If policymakers, insurers and care quality advocates wish to effectively accelerate physicians’ technology adoption rate, they may need to change the EHR value stream perceptions physicians currently rely upon. Reconciling the dissonance between the perceptions of the Current Users and Intended Adopters regarding the EHR value stream can take three forms. First, providing Intended Adopters with accurate information on the costs and benefits of EHR implementation and ongoing maintenance, the changes required in practice workflows, and impact on patient outcomes is an essential educational step. Second, aligning the value stream beyond the ambulatory practice setting to financially reward the use of EHRs would both improve the ROI analyses and meet the governing desire of Intended Adopters. Lastly, third-party reimbursement firms (i.e., health insurers and government programs) could require information generated by EHRs to be submitted along with any claims as a condition of payment or, a penalty for not doing so could be imposed (an incentive system). The three options are not mutually exclusive and can be used in combination. However, the latter two options are problematic in that they do not address the underlying need to change the way medicine is practiced. Hence, they do not achieve the major goals of improving care quality, promoting patient safety and controlling costs. Policy-makers and health advocates need more sophisticated analytic tools to identify opportunities to re-align the health system’s value streams.

Scientists, policy-advocates, technology adopters, and stakeholders all share the challenge of how to draw appropriate conclusions from scientific data, individuals’ prior beliefs and practice modeling. As a method for analyzing survey data, formulating EHR value stream models, and exploring the consequences of technology adoption decisions, BBNs are a valuable tool. BBN algorithms were specifically developed to address policy analysis and corporate decision-making models where the objective evidence is unclear or there is a lack of historical information available.

This study has three limitations that should be addressed through further research. First, the study was conducted in only one state, albeit, a large and diverse state in the Southwest.
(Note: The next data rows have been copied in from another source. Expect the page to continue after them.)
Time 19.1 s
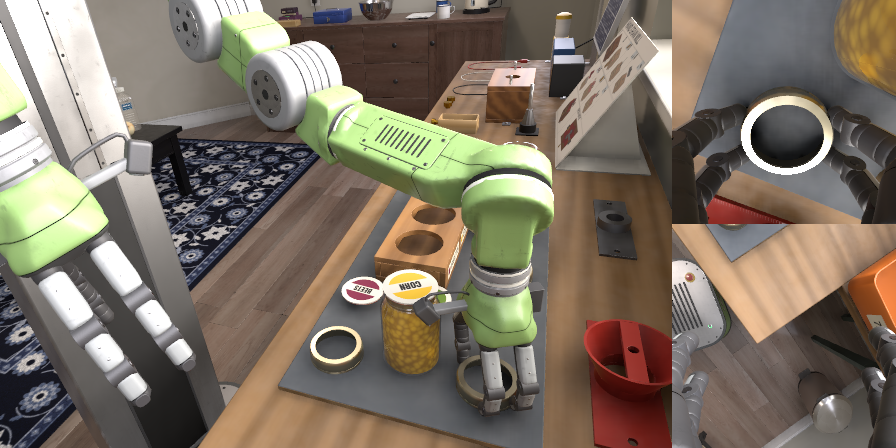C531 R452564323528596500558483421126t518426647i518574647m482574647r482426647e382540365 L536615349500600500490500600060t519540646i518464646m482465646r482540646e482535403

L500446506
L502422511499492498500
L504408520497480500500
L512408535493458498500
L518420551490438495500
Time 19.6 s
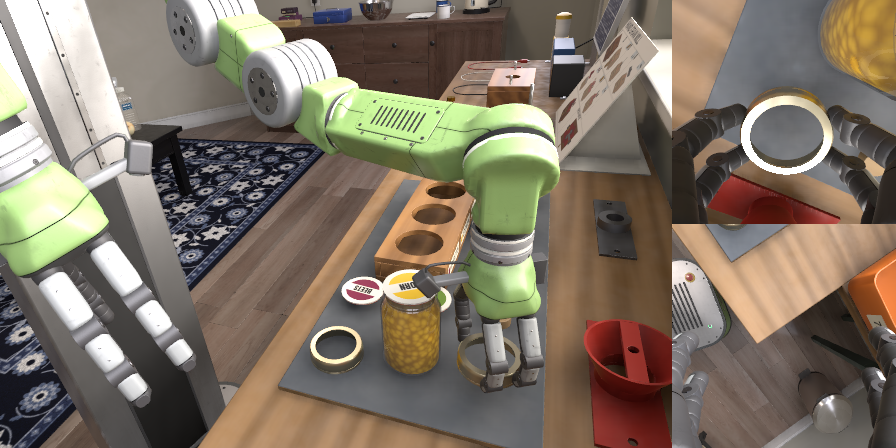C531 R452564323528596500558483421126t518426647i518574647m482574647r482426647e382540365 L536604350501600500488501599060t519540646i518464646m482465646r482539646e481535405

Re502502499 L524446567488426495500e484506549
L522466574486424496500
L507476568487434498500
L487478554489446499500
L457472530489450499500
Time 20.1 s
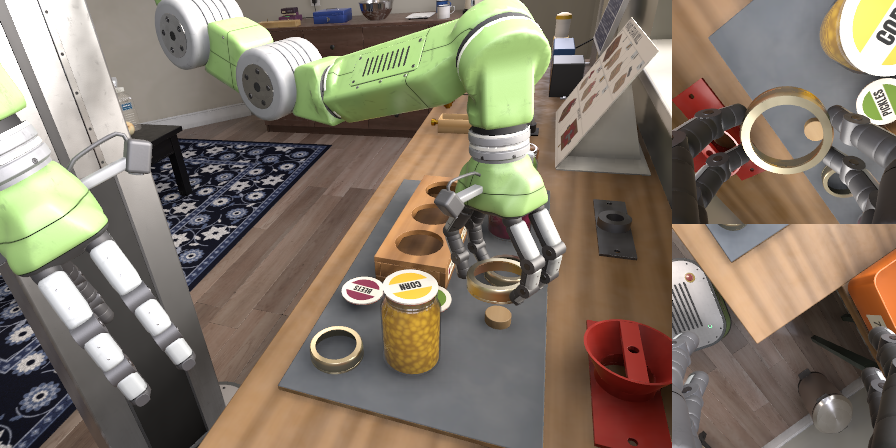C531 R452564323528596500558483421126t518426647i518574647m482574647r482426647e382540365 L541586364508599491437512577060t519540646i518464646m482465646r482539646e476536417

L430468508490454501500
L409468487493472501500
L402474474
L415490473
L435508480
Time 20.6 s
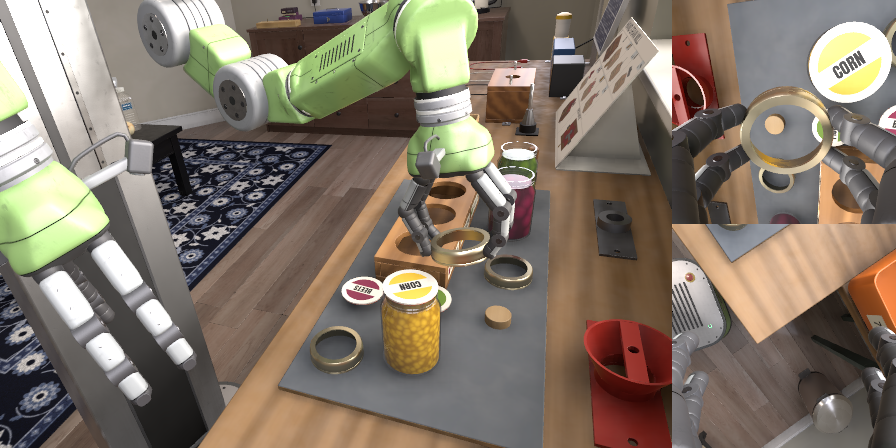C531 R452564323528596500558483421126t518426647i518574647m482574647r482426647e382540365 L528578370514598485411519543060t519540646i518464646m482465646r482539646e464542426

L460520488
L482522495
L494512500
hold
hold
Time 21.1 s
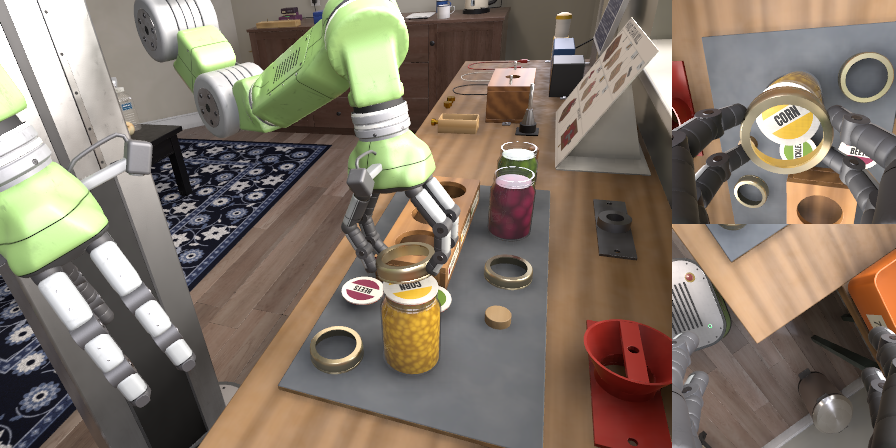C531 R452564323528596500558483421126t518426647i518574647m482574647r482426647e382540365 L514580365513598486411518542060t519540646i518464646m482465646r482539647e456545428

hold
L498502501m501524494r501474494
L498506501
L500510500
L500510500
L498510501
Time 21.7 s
A larger study including more areas of the country would provide results that are more generalizeable. Second, the sample was drawn from physicians who are members of the Texas Medical Association (TMA) potentially biasing the response in a systematic way. However, the TMA provides significant association benefits and over 85% of the state’s physicians are members. Therefore, this is the most complete list of physicians from which to draw a sample. Third, for health services research the response rate of this study is slightly low; however, given the sample is practicing physicians, the response rate is good.